Testlerimde, H.265’te 9 GB’a kadar olan video dosyalarını tam kalitede kodlamak, zorlu oyunları ve uygulamaları çalıştırmak, Affinity Photo’da 47 adede kadar fotoğrafla panoramalar oluşturmak ve çeşitli video dönüştürme uygulamaları kullandım. hayranları duymadım.
Sistem büyük bir çeviklikle yanıt verdi, her şey sanki hiçbir şey yapmıyormuş gibi akıcı bir şekilde hareket etti. Ve biliyor musun? Sadece hiçbir şey yapmıyordu, en azından ana CPU. Diğer birçok görev gibi video kodlama, örneğin, M1 Pro’nun SoC’si içindeki belirli bir bileşen tarafından gerçekleştirilir. Bu arada, bilgisayar diğer görevlere katılmak için tamamen ücretsizdir.
Pil, daha fazla pil ve daha da fazla pil: şarj cihazı olmadan bir iş günü
14 inç MacBook Pro’yu Salı sabahı saat 11 civarında aldım. Kurdum, denedim, tekrar denedim. Her türlü uygulamayı kurdum, performans testleri yaptım, videolar oynadım, makaleler yazdım, internette gezindim, yüksek sesle müzik ve pil çaldım, gece saat on birde, %43 idi. Sadece bu da değil, Mac %100 şarjlı olarak gelmedi.
Pil ömrünü test etmeye kararlı bir şekilde bilgisayarı tam olarak şarj ettim ve güne sabah yedide başladım. Saat 21:00’de bilgisayar %32’deydi. Ölçümler elbette bilgisayara verdiğimiz kullanıma göre değişebilir, ancak ortalama bir günlük süre, şarj cihazını neredeyse her zaman unutabiliriz.
Şarj cihazını hatırlamadan bütün bir gün çalışma.
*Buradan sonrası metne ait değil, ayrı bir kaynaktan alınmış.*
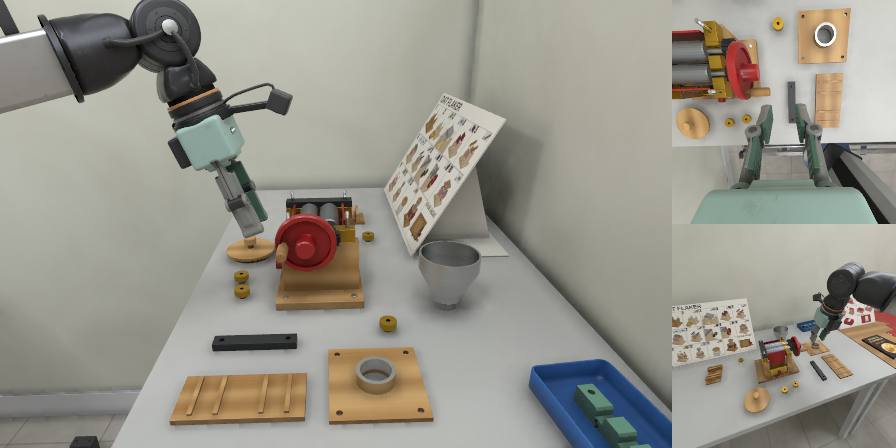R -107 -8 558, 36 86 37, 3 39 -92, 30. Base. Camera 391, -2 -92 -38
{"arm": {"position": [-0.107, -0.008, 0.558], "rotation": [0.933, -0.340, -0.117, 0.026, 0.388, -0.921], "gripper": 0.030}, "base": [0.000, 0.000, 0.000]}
Ve Mac’i şarj etmemiz gerekirse, bunu olabildiğince çabuk yapabiliriz. 96 W’lık bir şarj cihazımız olduğu ve MagSafe kullandığımız sürece, Mac pilinin yarısını sadece yarım saatte dolduracaktır, bunu deneysel olarak doğrulayabildim ve bu iç rahatlığı veriyor, sadece yarım saat içinde günün çoğuna hazır olabilirsin işin.
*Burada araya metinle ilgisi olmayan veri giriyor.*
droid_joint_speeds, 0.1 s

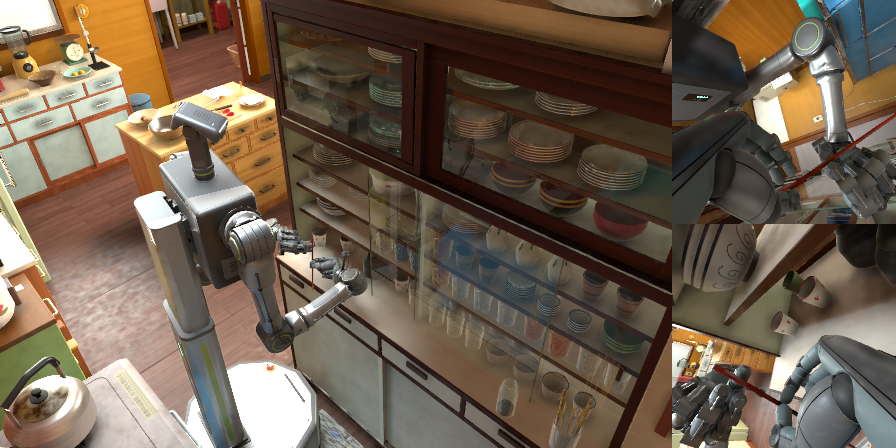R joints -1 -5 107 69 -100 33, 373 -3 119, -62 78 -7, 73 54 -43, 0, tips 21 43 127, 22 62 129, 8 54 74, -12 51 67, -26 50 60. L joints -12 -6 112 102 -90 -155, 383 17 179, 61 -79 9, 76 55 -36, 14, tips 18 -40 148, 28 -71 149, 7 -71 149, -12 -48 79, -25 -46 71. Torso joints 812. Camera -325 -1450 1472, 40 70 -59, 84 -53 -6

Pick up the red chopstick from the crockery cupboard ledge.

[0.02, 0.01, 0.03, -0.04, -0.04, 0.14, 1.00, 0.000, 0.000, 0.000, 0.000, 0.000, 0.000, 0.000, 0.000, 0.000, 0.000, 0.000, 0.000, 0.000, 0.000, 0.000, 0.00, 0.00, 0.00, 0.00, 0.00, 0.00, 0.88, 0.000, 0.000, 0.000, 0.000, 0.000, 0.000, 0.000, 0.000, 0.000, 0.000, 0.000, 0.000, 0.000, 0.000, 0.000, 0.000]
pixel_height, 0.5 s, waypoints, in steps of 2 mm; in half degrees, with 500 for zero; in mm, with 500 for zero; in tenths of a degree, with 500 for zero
Kısacası: profesyoneller için bir Mac
Apple’ın bu Mac ile profesyonel sektöre odaklanabildiği açık.HDMI bağlantı noktasını, SD kart okuyucuyu veya MagSafe konektörünü kurtarmak gibi hareketlerin çok ötesine geçen bir Mac. Tasarımdan çok daha yetenekli, çok yönlü, güçlü ve pratik olarak ödün veren bir Mac bir dizüstü bilgisayarın yapabileceklerini düşündüğümüz şeyi yeniden tanımlayın.
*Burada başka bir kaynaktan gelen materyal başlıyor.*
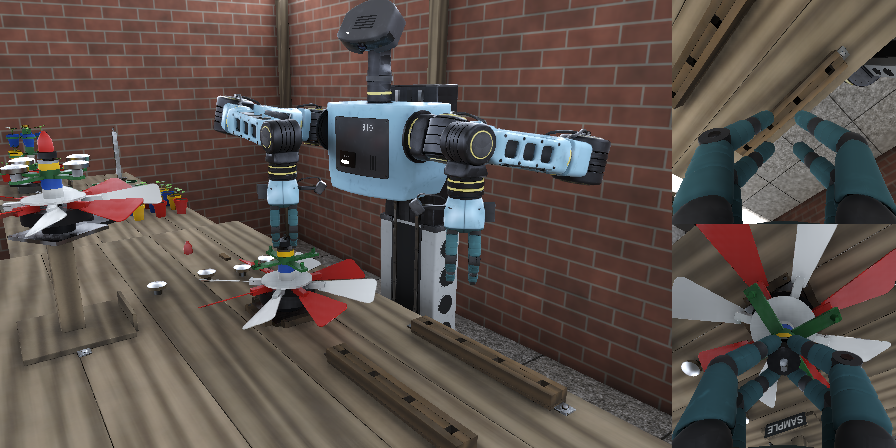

Her ayrıntıda güç yayan bir Mac. Aynı güç etrafında tasarlandı. Apple silikon işlemcilerin yapabileceklerine göre tasarlanan ve özelliklerini ona göre uyarlayan, kısacası yuvarlak bir ürün sunuyor.
Sadece birkaç yıl önce hayal edebileceğimiz bir Mac. Mac Pro gibi profesyonel bilgisayarları pek çok görevde geride bırakabilen bir Mac. Anladığım kadarıyla bir Mac: Bize her düzeyde güç sunuyor.
(function() {window._JS_MODULES = pencere._JS_MODULES || {};var headElement = document.getElementsByTagName(‘head’)[0];if (_JS_MODULES.instagram) {var instagramScript = document.createElement(‘script’);instagramScript.src=”https://platform.instagram.com/en_US/embeds.js”;instagramScript.async = true;instagramScript. erteleme = true;headElement.appendChild(instagramScript);}})();
– Haberler MacBook Pro 14″ (2021), analiz: Her düzeyde güç aslen yayınlandı elma küresi David Bernal Raspall tarafından.